Have had discussions recently with various colleagues and clients about the way in which business-level transactions need to be implemented in a reliable way that also supports cancelling the actions that have been performed if and when something goes wrong in the process.
When using technology, the use of XA-compliant transaction managers and two-phase-commits give much of what is required. However, those facilities are not always available, and even when present they only cover a particular set of steps or actions in an overall process.
It is important to take a higher-level view of the operations being performed by the associated business process (not only BPEL and BPM, but the real business process, involving people and actions).
The need to unwind or roll back an operation, or sequence of operations, is not only down to technical updates in a database, but has to consider the implications this has on the business.
Where a plain rollback is not possible, there is a need to perform some form of ‘compensating transaction’ to correct the erroneous actions. This can be quite complex, depending on what update(s) went first, what auditing is required, how the updated data might already have been used, and what actions should follow the ‘corrective action’. In an SOA environment, this logic is also to be applied to the definition and implementation of services – if an ‘update’ service is provided, consider if there is a need to provide a related ‘revert update’ service that records the necessary information.
An architectural principle may be defined to state that application updates should not require compensating transactions, but in reality there will often be a need to do some form of update and change of processing.
Caution is required to avoid only performing basic updates to reverse the original transaction.
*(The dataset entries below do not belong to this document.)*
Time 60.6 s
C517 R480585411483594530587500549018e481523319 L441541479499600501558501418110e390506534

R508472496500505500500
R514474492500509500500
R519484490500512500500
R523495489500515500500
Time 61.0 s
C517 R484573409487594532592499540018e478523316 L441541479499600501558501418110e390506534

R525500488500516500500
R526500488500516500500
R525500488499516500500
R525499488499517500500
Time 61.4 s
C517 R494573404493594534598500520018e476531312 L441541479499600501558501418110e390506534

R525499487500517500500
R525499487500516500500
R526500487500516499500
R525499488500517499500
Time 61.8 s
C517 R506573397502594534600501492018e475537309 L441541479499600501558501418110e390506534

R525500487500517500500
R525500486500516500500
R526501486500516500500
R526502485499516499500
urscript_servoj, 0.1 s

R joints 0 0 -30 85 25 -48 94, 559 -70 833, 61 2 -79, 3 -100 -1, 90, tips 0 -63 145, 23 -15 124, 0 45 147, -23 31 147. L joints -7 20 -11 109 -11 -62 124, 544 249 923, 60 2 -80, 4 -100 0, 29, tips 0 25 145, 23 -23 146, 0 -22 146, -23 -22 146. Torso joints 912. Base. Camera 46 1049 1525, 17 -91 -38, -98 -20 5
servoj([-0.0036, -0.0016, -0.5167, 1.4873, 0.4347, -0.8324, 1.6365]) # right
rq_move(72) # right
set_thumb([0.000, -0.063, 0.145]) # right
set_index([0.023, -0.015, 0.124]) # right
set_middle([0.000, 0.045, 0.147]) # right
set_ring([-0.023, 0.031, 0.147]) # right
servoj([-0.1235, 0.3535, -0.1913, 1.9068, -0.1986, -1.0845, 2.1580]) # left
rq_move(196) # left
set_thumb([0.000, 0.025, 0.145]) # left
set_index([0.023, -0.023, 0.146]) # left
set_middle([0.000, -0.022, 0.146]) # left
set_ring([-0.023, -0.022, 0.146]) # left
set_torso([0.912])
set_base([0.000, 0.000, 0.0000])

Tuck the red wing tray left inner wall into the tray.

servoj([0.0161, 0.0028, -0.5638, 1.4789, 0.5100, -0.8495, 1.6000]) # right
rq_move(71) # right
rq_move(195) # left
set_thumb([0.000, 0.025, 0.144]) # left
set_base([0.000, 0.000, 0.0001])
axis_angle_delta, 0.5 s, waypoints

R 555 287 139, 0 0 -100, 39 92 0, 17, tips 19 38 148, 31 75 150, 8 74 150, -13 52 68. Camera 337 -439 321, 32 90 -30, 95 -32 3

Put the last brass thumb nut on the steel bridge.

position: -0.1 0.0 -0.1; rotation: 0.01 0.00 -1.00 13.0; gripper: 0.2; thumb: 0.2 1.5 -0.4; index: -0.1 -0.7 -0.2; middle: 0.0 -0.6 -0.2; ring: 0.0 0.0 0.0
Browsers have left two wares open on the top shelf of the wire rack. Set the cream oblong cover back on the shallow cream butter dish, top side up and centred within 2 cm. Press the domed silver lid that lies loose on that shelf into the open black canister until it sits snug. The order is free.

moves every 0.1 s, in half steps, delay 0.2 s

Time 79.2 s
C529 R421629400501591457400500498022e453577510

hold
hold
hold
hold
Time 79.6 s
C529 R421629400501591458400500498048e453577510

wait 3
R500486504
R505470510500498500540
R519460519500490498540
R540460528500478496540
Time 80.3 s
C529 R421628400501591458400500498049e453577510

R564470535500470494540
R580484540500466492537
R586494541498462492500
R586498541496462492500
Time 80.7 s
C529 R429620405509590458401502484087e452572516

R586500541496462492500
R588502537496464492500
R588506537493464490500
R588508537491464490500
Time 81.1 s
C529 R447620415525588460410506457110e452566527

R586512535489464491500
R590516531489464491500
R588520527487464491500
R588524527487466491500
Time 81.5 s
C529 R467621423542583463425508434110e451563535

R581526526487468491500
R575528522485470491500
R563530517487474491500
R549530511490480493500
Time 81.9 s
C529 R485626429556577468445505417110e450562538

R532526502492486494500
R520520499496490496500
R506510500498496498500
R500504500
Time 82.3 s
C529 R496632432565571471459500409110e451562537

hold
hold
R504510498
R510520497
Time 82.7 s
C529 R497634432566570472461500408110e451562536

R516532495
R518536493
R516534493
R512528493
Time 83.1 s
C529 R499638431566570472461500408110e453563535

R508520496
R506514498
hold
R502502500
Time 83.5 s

From an accountancy perspective, this is often shown by a balancing transaction that negates the original entry, rather than removal of that older entry. Applications should correct data in the same way, making it easier to identify the sequence of events of the overall business process.
Looking again at the technical aspects, the implementation of multi-stage transactions begins with transaction handlers, which normally exist within the application framework or container (or the operating system itself). As more and more steps occur within a process up to the point at which a failure may arise, this requires additional routes for error handling to unwind the corresponding transactions and notifications.
This may be implemented using specific code in an application, but this may bring problems of its own in complexity and reliability, with maintenance also being made more difficult should any of the steps be changed. We have looked at how this error handling is implemented by the BPM tooling of WebSphere Process Server, and this does provide a clean way to applying compensating transactions based on the logic applied before identification of an error. That does seem to be a great benefit for complex business processes with automation in this way, but it isn’t exactly cheap if considered just as a way to wrap up error handling.
Anyway, discussions come up with various thoughts and recommendations as to how best this is solved for different situations. The most important thing to note is that analysis and design of business processes MUST address the approach taken to transaction handling in error conditions.